Araştırma, kısa bir zaman diliminde alternatif yakıtla çalışan araç sayısında ciddi bir artış kaydedileceğini ortaya koyuyor.
Alternatif yakıta dönüşümün maliyetinin düşük olması ve önemli emisyon düşüşü beklentisi, bu araç türlerinin artmasını sağlayacak en önemli iki özellik olarak dikkat çekiyor. En net artışın ise Avrupa ve Kuzey Amerika'da yaşanacağı ifade ediliyor. Buna paralel olarak, alternatif yakıtla çalışan araç pazarında sürdürülebilir büyümenin anahtarının ise yasal düzenlemeler, teşvikler ve iyileştirilmiş yakıt ikmal altyapısı olacağı vurgulanıyor. 
Frost & Sullivan'ın "Avrupa ve Kuzey Amerika LPG ve CNG Orijinal Ekipman Pazarı" başlıklı analizi, alternatif yakıtla çalışan araç pazarının 2018'e kadar Avrupa pazarında 900 bin, Kuzey Amerika pazarında ise 250 bin düzeyine ulaşılacağını ortaya koyuyor.
Frost & Sullivan Araştırma Analisti Priyank Aggarwal, düşük maliyetli emisyon azaltma teknolojilerinin alternatif yakıt pazarına önemli bir ivme kazandırdığını ifade ederek, yeni OEM (orijinal ekipman üreticileri) modelleri arasında belirgin trendin, alternatif yakıt uyumunu sağlayacak şekilde tasarlanmış şasi yapıları ve motorlar olduğunu belirtiyor.

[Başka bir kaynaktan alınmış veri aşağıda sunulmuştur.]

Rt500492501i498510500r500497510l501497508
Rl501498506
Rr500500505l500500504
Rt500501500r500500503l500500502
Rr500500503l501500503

Aggarwal, altyapının bu yönde gelişmesi sayesinde Avrupa ve Kuzey Amerika'da alternatif yakıta kolay bir geçiş yaşanacağını ileri sürüyor.

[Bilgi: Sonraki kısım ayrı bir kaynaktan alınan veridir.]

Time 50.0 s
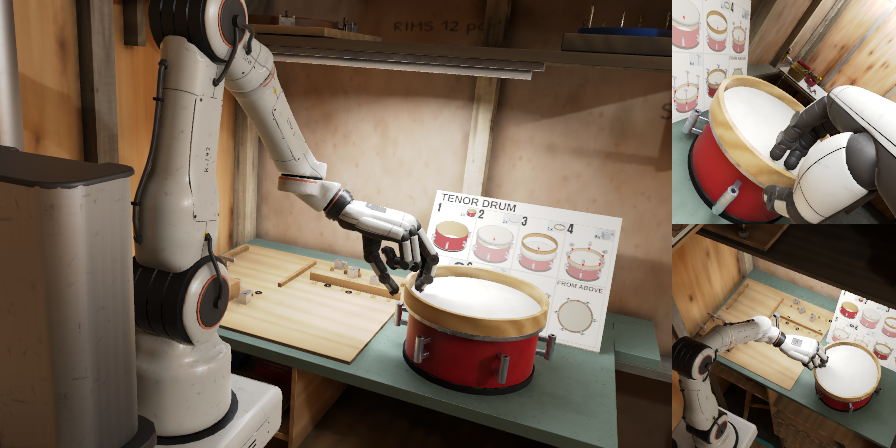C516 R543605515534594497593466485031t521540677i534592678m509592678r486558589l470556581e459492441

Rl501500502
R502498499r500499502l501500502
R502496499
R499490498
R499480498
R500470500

Yüzde 50 tasarruf, yüzde 25 daha az emisyon
Araştırma, başlangıç aşamasında dönüşümün Kuzey Amerika'da filo sahiplerine uygun geleceğini, işletme maliyeti açısından yüzde 50 tasarrufun yanı sıra emisyon bakımından yüzde 25 düzeyinde iyileşme sağlanacağını ortaya koyuyor. Bununla birlikte, yasal desteklerin süresi uzatılmış halde beklerken, ilgili altyapı geriden geliyor.
Avrupa pazarı, yılda 300 bin araç satışı yapan İtalya ve Fransa'yla alternatif yakıtla çalışan araç sektöründe büyüme kaydediyor. Alternatif yakıtlar ACEA hedeflerini yakalamak için çaba gösteren OEM'ler için de bir fırsat oluşturuyor.
Araştırmada, sıvılaştırılmış petrol gazının (LPG) önümüzdeki dört beş sene boyunca önde olacağı belirtilirken, sıkıştırılmış doğal gaz (CNG) ağının Avrupa ve Kuzey Amerika'da geriden geleceği ileri sürülüyor.

Altyapı ve maliyet sorunları öne çıkıyor
Hemen hemen tüm pazar, filolarının işletme maliyetlerini ve emisyonlarını azaltmaya çalışan OEM'ler tarafından yönetiliyor. Bununla birlikte, motor gelişimi ve artan dönüşüm maliyetinin, OEM'ler ve tüketici tercihi üzerinde doğrudan bir etkiye sahip olacağı belirtiliyor.
Frost & Sullivan Araştırma Analisti Priyank Aggarwal, pazarın gelişmesindeki temel engellerin yetersiz altyapı ve yüksek gelişim maliyeti olduğunu, diğer alternatif güç aktarım teknolojilerinin de alternatif yakıt sektörü için ciddi bir tehdit olduğuna vurgu yapıyor.

Hükümet teşvikleri gerekiyor
Araştırma, maliyetleri azaltmak ve emisyonu düşürmek için öne çıkan CNG ve LPG'nin, potansiyel kullanıcılar nezdinde bazı güvenlik sorunlarını akla getirdiğini de açığa çıkarıyor. Dolayısıyla güvenlikle ilgili olarak tüketici bilincini artırmaya yönelik çalışmaların yapılması önem taşıyor. Öte yandan, alternatif yakıtların üzerindeki rekabetçi baskıyı azaltmak için hükümetleri beş ila on yıllık standart bir teşvik planına ikna etmenin pazar gelişimine destek olacağı da Frost & Sullivan'ın tespitleri arasında yer alıyor. 

Frost & Sullivan analistleri, Kuzey Amerika'da alternatif yakıt pazarının henüz olgunlaşmadığını ortaya koyuyor. Alternatif yakıt teknolojisinin popüler hale gelmesi için OEM'lerin ilgisinin ve üretim hatlarının artması gerekiyor. Dolayısıyla hükümetlerin düşük emisyon taleplerine daha çok kulak vermesi ve uzun vadeli teşvik programlarını yürürlüğe koyması büyük önem taşıyor.
Frost & Sullivan'ın raporunda ayrıca yolcu taşıma segmentinde sadece bir ürün bulunduğuna da dikkat çekiliyor ve diğer OEM'lerin bu alanda ürün geliştirmeye karar vermeleriyle tüketicilerin çok daha geniş bir bakış açısına sahip olacaklarına vurgu yapılıyor.